Sosyalist mücadele içerisinde hayvan özgürlüğünü nasıl konumlandırıyorsunuz? İnsan dışı hayvanların kapitalist sistem içerisinde tabi olduğu sömürü ve tahakküm ilişkilerinin sona erdirilmesi için mücadeleyi, ekoloji ve toplumsal mücadelenin gündemi haline getirmek için neler yapılmalı?
Hayvanların sömürüsü inanılmaz boyutlara ulaştı. Kozmetik sektörünün ve ilaç sanayinin gelişmesiyle birlikte neredeyse her marka-şirket, binlerce hayvanın topluca öldürülmesine ya da sakat bırakılmasına sebep oluyor. Bir yandan fast-food zincirlerinin kesimhaneleri artıyor, tüketilmeyen etler için hayvanlar kıyıma uğruyor. Aynı zamanda toplumsal çürümeyle birlikte gelen işkence haberleri artmaya devam ediyor. Sokak hayvanlarının uğradığı saldırı haberleri çoğalıyor. Tüm bu dönem içinde hayvan hakları için mücadele eden insanların çoğalması anlaşılır bir durumdur. Bu mücadeleyi de ekolojik mücadelenin bir parçası olarak değerlendirmek gerekir. Dünyanın kurutuluşu aynı zamanda hayvanların da kurtuluşunu getirecektir. Sömürüsüz bir dünya mücadelesi tüm canlılar için verilmelidir.
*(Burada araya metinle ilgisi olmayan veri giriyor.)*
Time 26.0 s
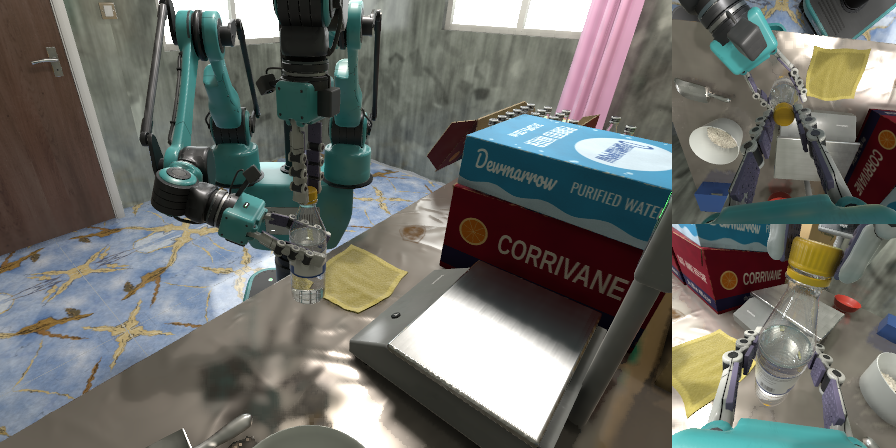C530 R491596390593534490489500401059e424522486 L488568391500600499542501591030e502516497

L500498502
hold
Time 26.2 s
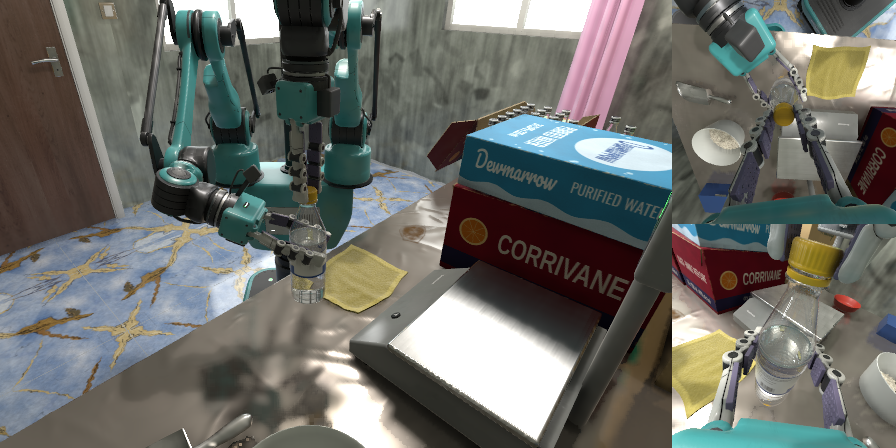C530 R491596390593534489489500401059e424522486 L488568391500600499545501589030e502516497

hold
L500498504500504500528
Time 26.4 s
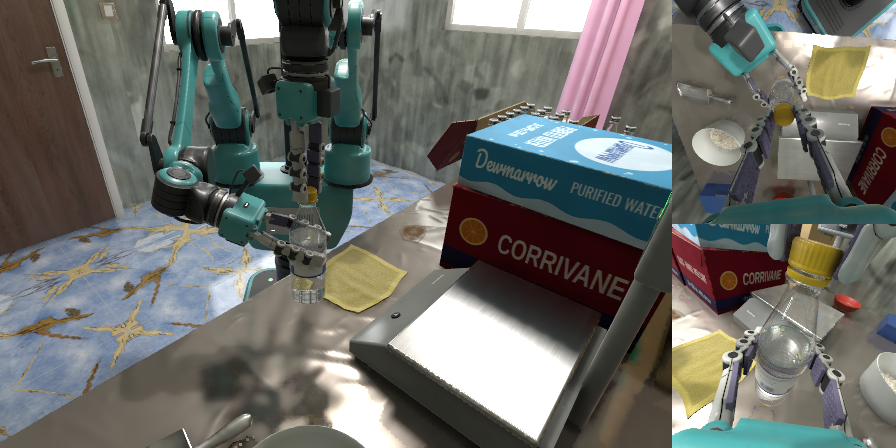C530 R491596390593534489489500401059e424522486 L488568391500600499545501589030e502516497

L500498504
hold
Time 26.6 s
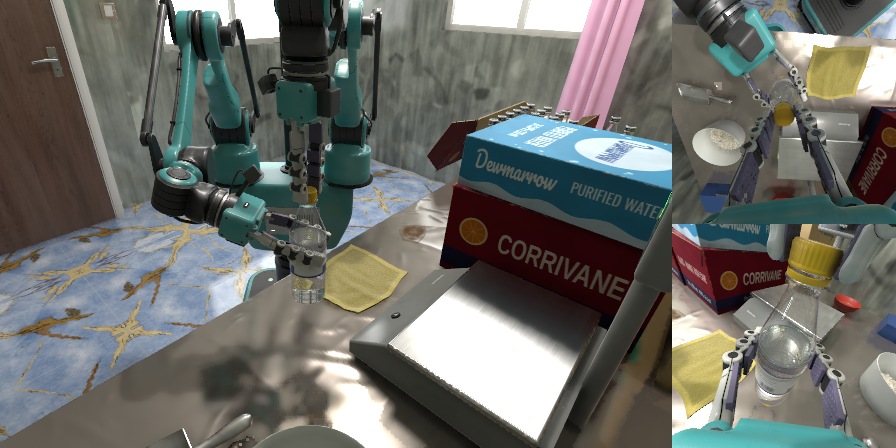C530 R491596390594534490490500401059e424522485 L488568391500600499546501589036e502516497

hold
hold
AKP iktidarı ve ortaklarının Türkiye Yüzyılı programını ekoloji bakımından nasıl değerlendiriyorsunuz? Önümüzdeki dönem açısından ekolojik yıkım ve mücadele açısından nasıl bir gelişim öngörüyorsunuz?
Ekolojik yıkımın önümüzdeki dönemde artacağına kimsenin kuşkusu olmasın. Kalkınma yüzyılı dedikleri dönem tam da daha fazla imar, daha fazla sömürü, daha fazla yerinden etmeyi getirecektir. Bir de üstüne olası doğal felaketler için bir önlem alınmaması, aksine acil toplanma alanlarının giderek yok olması, altyapıların artık kentlerde yetersiz hale gelmesi vb. nedenlerle de yaşanılacak her türlü felaketin sonuçlarının kötüleşme ihtimallerini arttırıyorlar. Tüm bunlar düşünüldüğünde özellikle kentlerdeki yaşamın devam etmesinin artık ne kadar zor olduğu görülüyor. Sadece ekolojik mücadele yürütenler değil, ezilen, sömürülen her kesim için zaman doldu. Bugün yaşanılabilir bir dünya için harekete geçmezsek yarın çok geç olacak.